Can anyone explain the following? I'm using Python 2.5
Consider 1*3*5*7*9*11 ... *49. If you type all that from within IPython(x,y) interactive console, you'll get 58435841445947272053455474390625L, which is correct. (why odd numbers: just the way I did it originally)
Python multiply.reduce() or prod() should yield the same result for the equivalent range. And it does, up to a certain point. Here, it is already wrong:
: k = range(1, 50, 2)
: multiply.reduce(k)
: -108792223
Using prod(k) will also generate -108792223 as the result. Other incorrect results start to appear for equivalent ranges of length 12 (that is, k = range(1,24,2)).
I'm not sure why. Can anyone help?
This is because numpy.multiply.reduce() converts the range list to an array of type numpy.int32, and the reduce operation overflows what can be stored in 32 bits at some point:
>>> type(numpy.multiply.reduce(range(1, 50, 2)))
<type 'numpy.int32'>
As Mike Graham says, you can use the dtype parameter to use Python integers instead of the default:
>>> res = numpy.multiply.reduce(range(1, 50, 2), dtype=object)
>>> res
58435841445947272053455474390625L
>>> type(res)
<type 'long'>
But using numpy to work with python objects is pointless in this case, the best solution is KennyTM's:
>>> import functools, operator
>>> functools.reduce(operator.mul, range(1, 50, 2))
58435841445947272053455474390625L
The CPU doesn't multiply arbitrarily large numbers, it only performs specific operations defined on particular ranges of numbers represented in base 2, 0-1 bits.
Python '*' handles large integers perfectly through a proper representation and special code beyond the CPU or FPU instructions for multiply.
This is actually unusual as languages go.
In most other languages, usually a number is represented as a fixed array of bits.

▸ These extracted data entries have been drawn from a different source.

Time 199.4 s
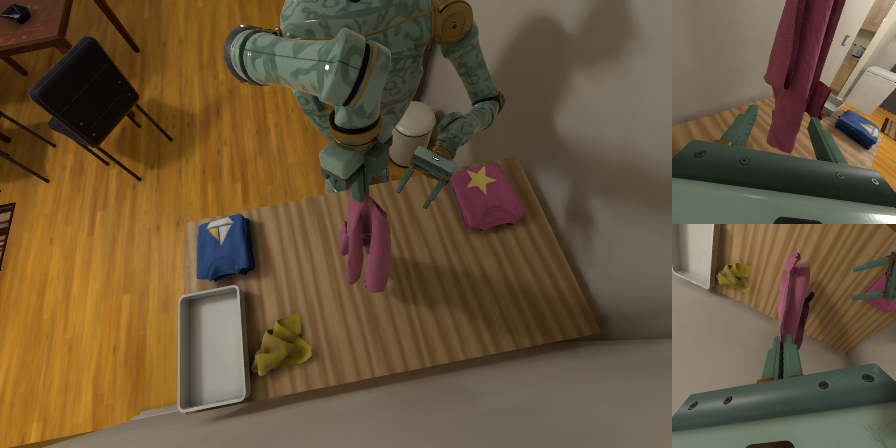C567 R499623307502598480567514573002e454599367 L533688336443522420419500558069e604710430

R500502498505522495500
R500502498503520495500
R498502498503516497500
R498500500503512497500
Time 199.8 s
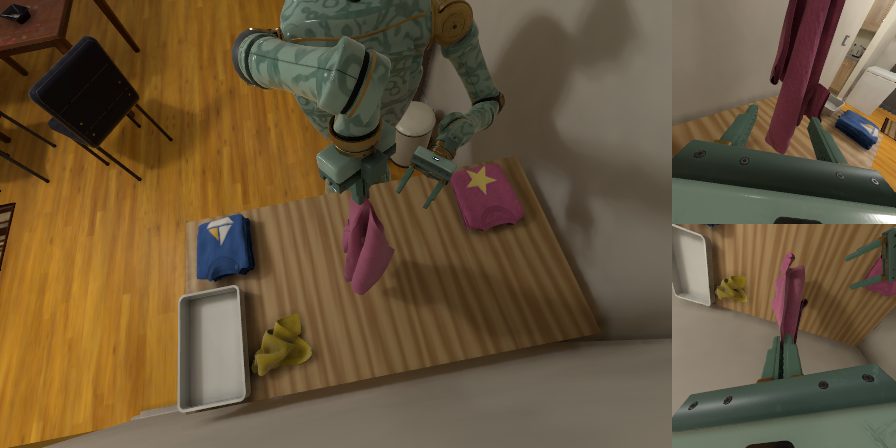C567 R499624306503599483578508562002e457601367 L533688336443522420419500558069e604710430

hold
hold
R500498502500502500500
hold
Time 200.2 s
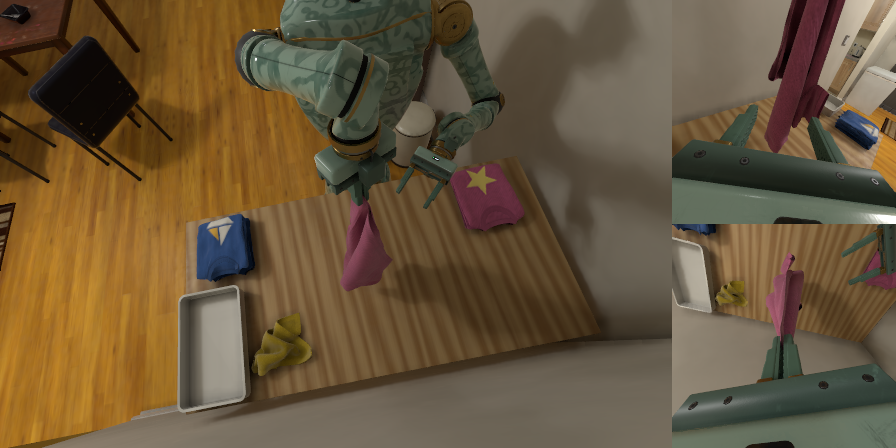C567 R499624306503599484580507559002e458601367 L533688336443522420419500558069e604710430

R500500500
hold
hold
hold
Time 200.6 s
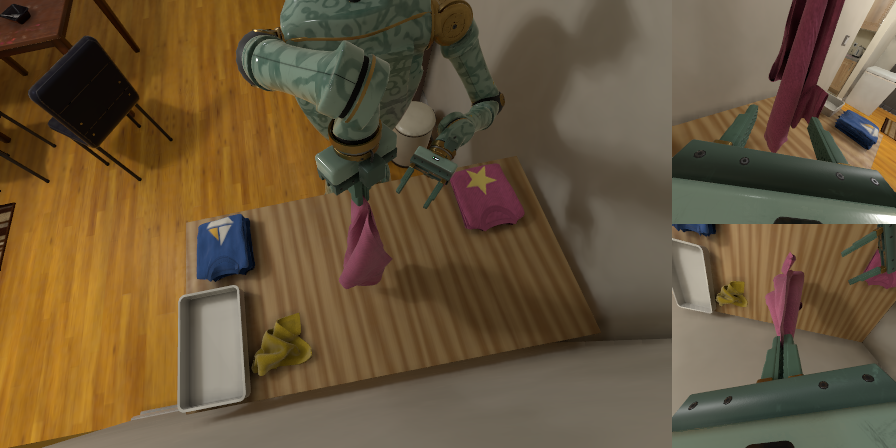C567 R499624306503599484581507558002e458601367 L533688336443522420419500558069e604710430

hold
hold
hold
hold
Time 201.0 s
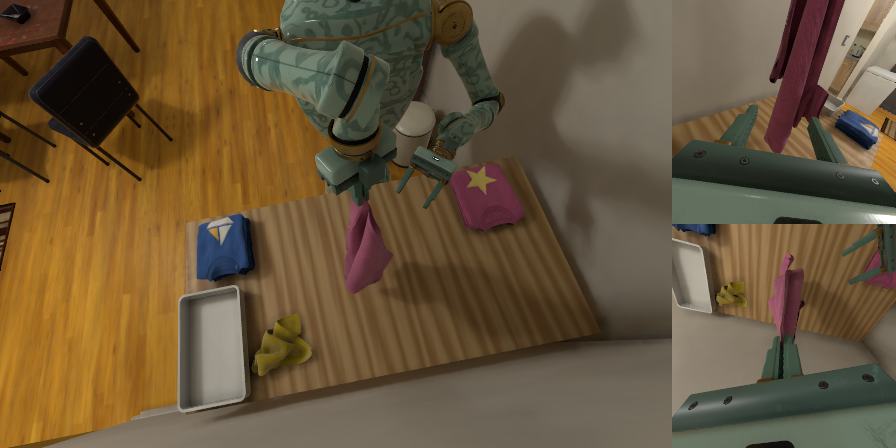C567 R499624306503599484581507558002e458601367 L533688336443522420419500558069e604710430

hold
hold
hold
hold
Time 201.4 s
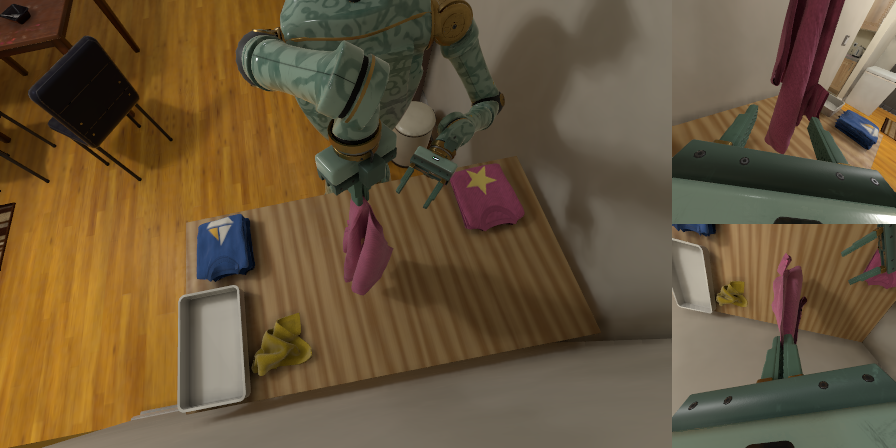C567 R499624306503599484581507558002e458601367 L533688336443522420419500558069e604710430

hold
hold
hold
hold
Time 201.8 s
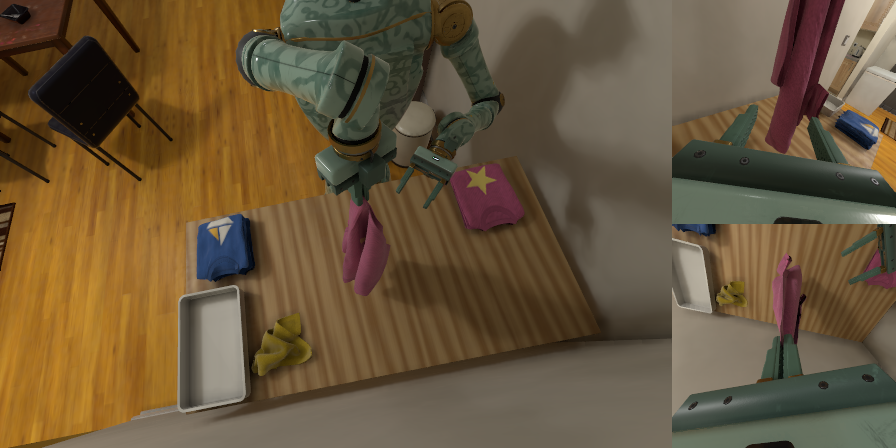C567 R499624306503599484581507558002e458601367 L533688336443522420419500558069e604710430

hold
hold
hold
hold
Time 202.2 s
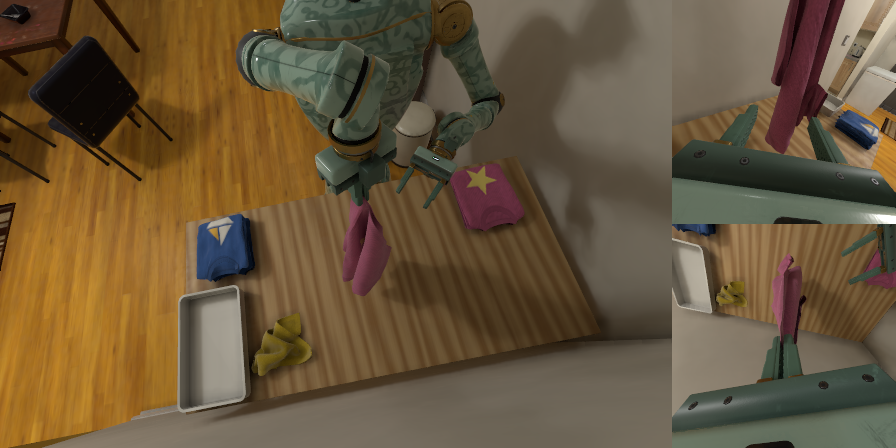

For example in C or SQL you could choose to have an 8 bit integer that can represent 0 to 255, or -128 to +127 or you could choose to have a 16 bit integer that can represent up to 2^16-1 which is 65535. When there is only a range of numbers that can be represented, going past the limit with some operation like * or + can have an undesirable effect, like getting a negative number. You may have encountered such a problem when using the external library which is probably natively C and not python.